À primeira vista, parecem uma espécie de astronautas da saúde. Touca, máscara, luvas, bata, galochas, nada pode falhar para evitar o contágio da cólera. São sobretudo locais, a quem foi dada formação específica, que trabalham no Centro de Tratamento de Cólera da responsabilidade da Médicos Sem Fonteiras (MSF), instalado no bairro de Macurungo, no subúrbio da cidade da Beira.
Esta unidade especializada foi inicialmente pensada para receber cerca de uma centena de pacientes, mas logo nas primeiras 12 horas de atividade foram internadas 58 pessoas. Curiosamente, foi a Cruz Vermelha Portuguesa (CVP) a enviar os primeiros casos suspeitos de cólera para este centro, instalado a escassos metros do Posto Médico Avançado gerido pela equipa da CVP.
Habitualmente, estão concentradas várias pessoas à porta desta unidade.

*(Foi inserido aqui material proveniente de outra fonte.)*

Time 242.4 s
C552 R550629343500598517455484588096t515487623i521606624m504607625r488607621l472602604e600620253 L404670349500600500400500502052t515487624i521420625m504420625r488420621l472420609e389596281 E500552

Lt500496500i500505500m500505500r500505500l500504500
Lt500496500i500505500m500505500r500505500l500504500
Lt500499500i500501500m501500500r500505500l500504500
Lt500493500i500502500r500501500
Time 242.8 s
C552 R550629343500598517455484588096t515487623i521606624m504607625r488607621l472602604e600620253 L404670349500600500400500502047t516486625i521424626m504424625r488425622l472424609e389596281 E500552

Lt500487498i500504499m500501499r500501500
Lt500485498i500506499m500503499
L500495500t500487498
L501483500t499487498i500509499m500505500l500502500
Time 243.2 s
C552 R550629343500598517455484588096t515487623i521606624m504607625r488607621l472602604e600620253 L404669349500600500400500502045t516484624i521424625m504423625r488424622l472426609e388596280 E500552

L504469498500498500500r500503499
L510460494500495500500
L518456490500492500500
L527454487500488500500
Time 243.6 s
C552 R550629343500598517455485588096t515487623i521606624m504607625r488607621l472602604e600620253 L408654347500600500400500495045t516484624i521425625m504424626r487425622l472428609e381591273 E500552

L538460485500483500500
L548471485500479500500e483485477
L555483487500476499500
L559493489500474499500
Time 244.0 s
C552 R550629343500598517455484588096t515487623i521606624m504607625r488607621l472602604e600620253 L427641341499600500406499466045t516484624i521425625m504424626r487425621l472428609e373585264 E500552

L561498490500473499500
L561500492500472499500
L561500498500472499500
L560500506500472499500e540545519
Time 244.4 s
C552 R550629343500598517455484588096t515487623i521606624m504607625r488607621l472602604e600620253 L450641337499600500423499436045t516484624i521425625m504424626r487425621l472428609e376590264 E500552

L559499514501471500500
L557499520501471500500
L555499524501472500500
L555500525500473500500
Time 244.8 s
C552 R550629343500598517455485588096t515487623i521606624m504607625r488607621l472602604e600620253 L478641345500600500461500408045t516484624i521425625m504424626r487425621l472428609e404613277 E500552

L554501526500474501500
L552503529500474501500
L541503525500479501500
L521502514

Muitas são familiares dos pacientes internados. Uma delas é Ana António, 39 anos. A filha, Tuxa Xavier, de 29 anos, veio direta de Nhamatanda, a 110 quilómetros de Macurungo, porque tinha diarreia e vómitos. Ana António está do lado de fora a tentar espreitar para dentro das tendas de internamento. Anima-se quando consegue ver a filha sentada. “Estou muito preocupada, mas consigo perceber que já está melhor. Ela teve bebé há dois meses e tem outro filho com 12 anos”, diz, parecendo justificar a angústia.
Uma sondagem rápida permite perceber que muitos daqueles que estão aglomerados à porta do centro não estão em busca de notícias dos familiares. Estão, sim, à procura de trabalho. A MSF contrata habitualmente locais para muitas das tarefas de organização do centro e estão ali várias dezenas em busca de uma oportunidade.
A cólera transmite-se através de fezes contaminadas que podem, por exemplo, infetar a água consumida pela população devido à falta de saneamento básico, agravada pela destruição provocada pelo ciclone Idai. Também os alimentos contaminados podem ser uma fonte de contágio.
Um dos cuidados especiais nos centros de tratamento é o isolamento dos dejetos dos pacientes em bidões com lixívia.
O coordenador de emergência da MSF responsável pelo centro de Macurungo, o italiano Pierluigi Testa, está especialmente preocupado com a eficácia da triagem. “É fundamental fazer uma boa avaliação para garantir um diagnóstico rigoroso, evitando expor desnecessariamente à doença pessoas não contaminadas”.
O tratamento da cólera é igual ao de outras diarreias agudas, implica uma forte hidratação e, por vezes, o recurso a antibióticos. Todos os casos de diarreia têm estado a ser tratados como casos de cólera. Uma das franjas da população que levanta mais preocupação é a dos portadores de HIV, já que a imunodepressão dificulta a recuperação.
A Organização Mundial da Saúde fez chegar 900 mil vacinas contra a cólera ao centro do país, que começaram a ser administradas na quarta-feira. Atualmente, existem 11 centros de tratamento de cólera na região afetada pela tempestade.
Na quinta-feira, dia 4, registaram-se 353 novos casos de cólera. No total, foram diagnosticadas 2094 pessoas com a doença que, até agora, causou duas mortes.